On 29 November 1917 he poured out his feelings about conscription to Suzannah declaring that the whole things was too late. He referred to the previous referendum which had failed.
"Then America was neutral and Russia an active ally and we had reason to believe that if the Empire mustered its utmost force we could completely smash Germany's military machine," he wrote. "Today there are not, I think, many soldiers who believe that the war will end by crushing defeats in the field. The view now commonly expressed is that war in the air and the shrinkage of food supplies will be the decisive factor. As the enclosed slip shows, military experts are openly questioning the ability of our battering ram tactics. There are, at least, were, sound reasons for conscription but I do not think true the assertion that it will make our lot lighter. The more quickly our battalions are filled the more stunts [battles] we shall do.

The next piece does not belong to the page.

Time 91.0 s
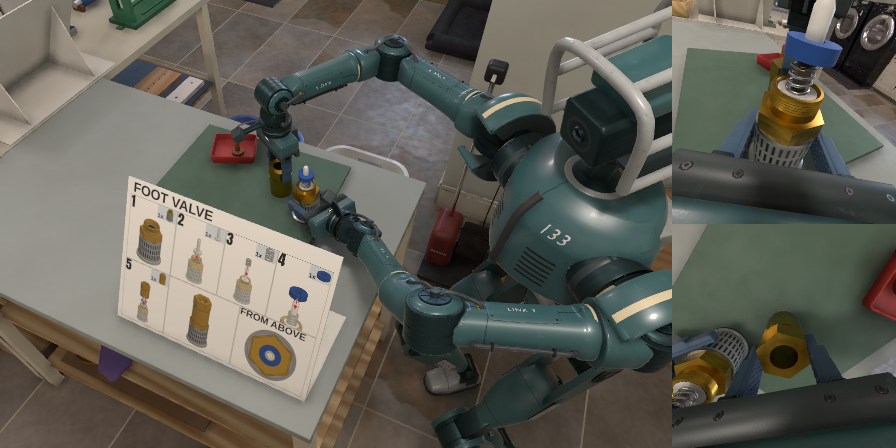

"As for the argument that we must do our utmost while America is getting ready, I confess I don't understand it. Troops can reach here from America in a few days; it took us several weeks. Or is it supposed that an unwilling Australian conscript needs less training than a Yankee? It is all too true, I fear, that the next three or four months will be a period to test our endurance and power more severely perhaps than they have even yet been tested. It seems reasonable to suppose that Germany will make one great final effort before America can throw her full weight into the balance. "Well, what can the referendum do? Can it give us a single man more in the trenches within that period? Later? Yes, later there are America's millions. Do you think a few paltry thousand unwarlike Australians will really matter then? Conscription is too late. If I should end by voting for it, it will be purely for its moral effect - now that the beastly question has been raised again. But it is my present judgement that if Australia makes this sacrifice now she will make it to little purpose. And she has done well. Already we have lost more men than the whole Empire did in the South African War - when according to the Jingoes "all the world wondered" at our mighty army. I would vote gladly enough for conscription if it would end the war by a day or send back to Australia the men who have been in it all through; but it will do neither.

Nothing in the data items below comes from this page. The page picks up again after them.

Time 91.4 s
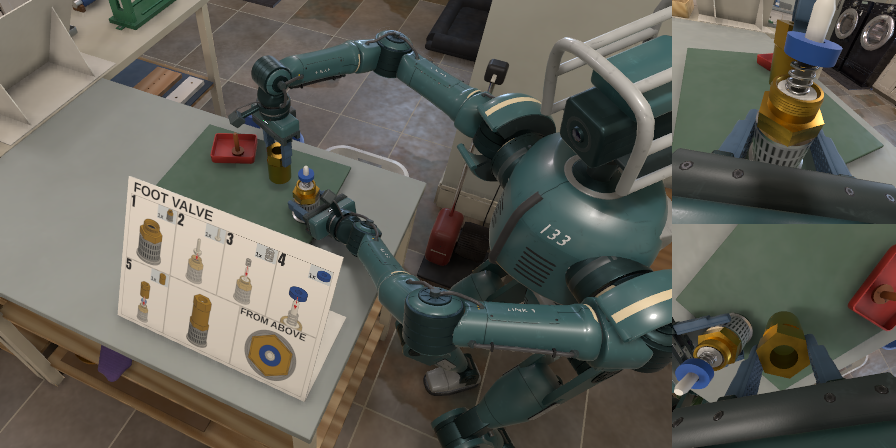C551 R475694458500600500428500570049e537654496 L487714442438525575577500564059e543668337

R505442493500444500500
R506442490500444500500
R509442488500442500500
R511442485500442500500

"Again, the more one sees of militarism the more one hates, fears and distrusts it. Voluntary as it is, our army is steadily and surely undergoing the process of Tommification. I confess the idea of being confused with conscripts is much more repugnant than it was a year ago. It is something to retain - not liberty, we lost that when we enlisted - but the last faint rays of its halo. Defeat is the one curse worse than conscription.
"Well, I've inflicted an awful lot of stuff on you. My apologies; but writing helps one untangle one's ideas. When I began to think about the matter the other day I was surprised to discover my own attitude.
"Yes one's birthday sets one thinking as the years increase behind. What a beautiful thing youth should be and how it is starved and marred. I'm ever so much more in love with life than I was ten years ago. Don't want Heaven and all its dazzling spiritualities a bit; just the dear old Earth and youth eternal. The miserable, blasphemous slanders of the pious with their "gross matter" and "vile flesh". If they ever get to Heaven they would end by finding it unworthy of their "higher selves". Ah well! My love and good night."
The second referendum on 20 December 1917 also failed with an increased "no" vote. The majority of soldiers serving overseas were again in favour of conscription but by a smaller margin.
Like so many of his countrymen, Private Albert Blackmore succumbed to pneumonia and died on 2 November 1918, just a few days before the war ended. He was buried at Melcombe Regis Cemetery in Dorset, England.